J’ac­cepte donc d’être qua­li­fié de « tra­di­tio­na­liste », même si le terme est dis­cu­table et même si je connais bien tous les petits côtés et les limites de cer­tains « tra­di­tio­na­listes ». Mais je trouve bien vaine la coquet­te­rie, fort répan­due éga­le­ment, qui consiste à vou­loir se recons­ti­tuer une sorte de vir­gi­ni­té théo­rique pour se faire bien voir de tous, en fer­raillant sur des points de détails contre ceux qui, pour l’es­sen­tiel, sont des alliés. Ce n’est pas en hur­lant avec les loups qu’on échappe au pro­ces­sus de « dia­bo­li­sa­tion » d’un cou­rant de pen­sée ; c’est en chan­geant les rap­ports des forces qui s’exercent sur l’o­pi­nion publique. Bref, quels que soient les défauts de ses alliés, il vaut mieux concen­trer ses attaques sur ses adver­saires. Ce n’est mal­heu­reu­se­ment pas tou­jours le cas en milieu tra­di­tio­na­liste où l’on pré­fère sou­vent dénon­cer la posi­tion voi­sine (qui est quel­que­fois concur­rente) que la posi­tion adverse.

J’accepte même le qua­li­fi­ca­tif « infâ­mant » de réac­tion­naire, ne serait-ce que pour désa­mor­cer la rhé­to­rique du soup­çon (quand on ne peut répondre aux argu­ments on dis­qua­li­fie son inter­lo­cu­teur en le soup­çon­nant d’être « dans le camp du mal »). Après tout dans leur guerre contre les Espa­gnols, les Hol­lan­dais rele­vaient-ils le défi en se nom­mant « les gueux ».

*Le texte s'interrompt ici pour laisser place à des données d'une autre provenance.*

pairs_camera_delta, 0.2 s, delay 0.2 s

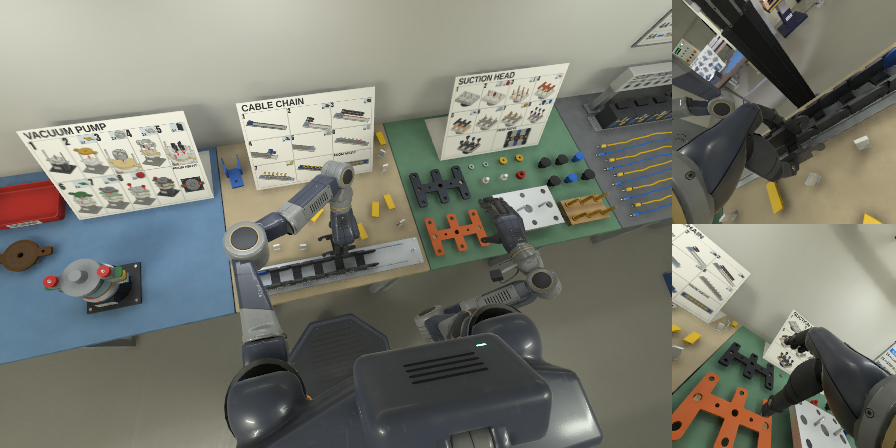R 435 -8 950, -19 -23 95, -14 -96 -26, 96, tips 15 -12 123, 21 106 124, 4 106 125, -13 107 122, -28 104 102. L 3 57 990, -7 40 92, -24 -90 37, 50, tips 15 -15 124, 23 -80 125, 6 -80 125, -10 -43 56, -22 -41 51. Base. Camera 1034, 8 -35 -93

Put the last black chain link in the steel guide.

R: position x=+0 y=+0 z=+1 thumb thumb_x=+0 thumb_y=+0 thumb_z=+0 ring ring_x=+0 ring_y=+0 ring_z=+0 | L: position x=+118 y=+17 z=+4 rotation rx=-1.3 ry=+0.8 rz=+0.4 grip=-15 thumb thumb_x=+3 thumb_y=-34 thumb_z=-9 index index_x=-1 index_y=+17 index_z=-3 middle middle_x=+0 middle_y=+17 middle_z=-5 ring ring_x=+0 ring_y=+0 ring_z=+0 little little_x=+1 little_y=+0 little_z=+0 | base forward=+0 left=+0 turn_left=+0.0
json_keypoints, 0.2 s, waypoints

En revanche je refuse le qua­li­fi­ca­tif de « conser­va­teur ». Je sais que cer­tains cama­rades ou « alliés » veulent relan­cer ce concept sur le modèle anglo-saxon, qui ne déva­lo­ri­se­rait pas trop leurs convic­tions auprès des médias domi­nants. Mais si le réac­tion­naire réagit face aux pra­tiques sub­ver­sives, si le tra­di­tio­na­liste les cri­tique au nom des Prin­cipes ori­gi­nels, le « conser­va­teur » va cri­ti­quer la sub­ver­sion d’aujourd’hui au nom de la sub­ver­sion d’hier. C’est ce qui pro­voque « l’effet cli­que­tis » du pré­ten­du Pro­grès. C’est ain­si que l’on com­bat le Pacs puis qu’on le défend contre le mariage des inver­tis. Ou que l’on est réti­cent face à la PMA, pour quelques années après s’y appuyer contre la GPA.